Facebook Is No Longer a Democracy
Sorry, democracy fans. The world’s largest virtual nation, a billion citizens strong, just officially became an oligarchy.
You probably weren’t even aware of it, but until Wednesday, you had voting rights on Facebook. The site used to put major changes to its governing documents — that is, the rules for how it treats your information and your privacy — up for a vote.
The last time this happened, however, so few virtual citizens came out to vote that it made the U.S. midterm elections (with their average 40% voter turnout) look like a triumph of participation.
In June, the company proposed two alternative versions of its statement of rights and responsibilities, and let users vote on them for a whole week. A mere 342,632 cast their ballots.
That was roughly 1 in every 2,600 users — or 0.038% of Facebook’s population at the time.
So in the future, Facebook said Wednesday, it would let users comment on proposed changes to the governing documents, but not vote.

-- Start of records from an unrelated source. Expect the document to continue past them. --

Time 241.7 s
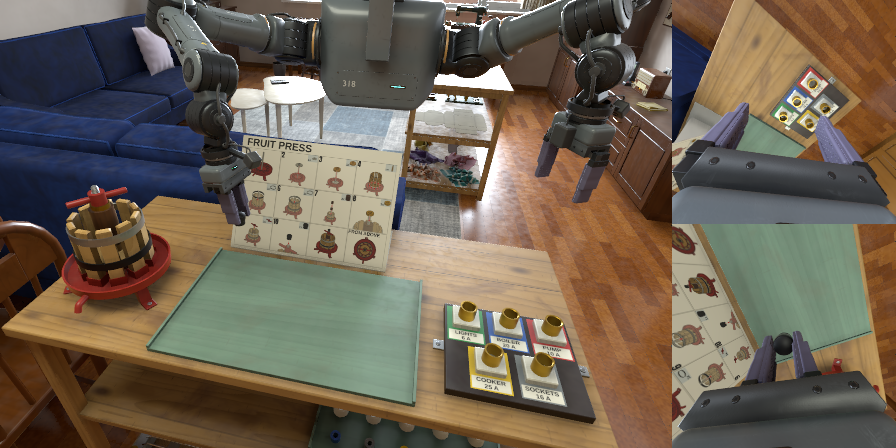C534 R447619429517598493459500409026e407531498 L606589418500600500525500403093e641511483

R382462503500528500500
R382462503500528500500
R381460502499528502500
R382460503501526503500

“We found that the voting mechanism, which is triggered by a specific number of comments, actually resulted in a system that incentivized the quantity of comments over their quality,” corporate VP Elliot Schrage wrote in a statement (italics his).
“Therefore, we’re proposing to end the voting component of the process in favor of a system that leads to more meaningful feedback and engagement.”
Of course, the true power at Facebook lies where it has officially resided since the IPO: with its shareholders. And specifically with founder and CEO Mark Zuckerberg, who controls a plurality of voting shares.
But giving users the option to vote, even if that option wasn’t much used, gave the site more of a fig leaf that suggested it was out to accomplish a “social mission,” as Zuckerberg’s IPO letter put it. The next time a major change is proposed to Facebook privacy settings that users don’t like, they will have one less outlet to complain about it.
As political pundit Joni Mitchell once put it: Don’t it always seem to go that you don’t know what you’ve got ’til it’s gone?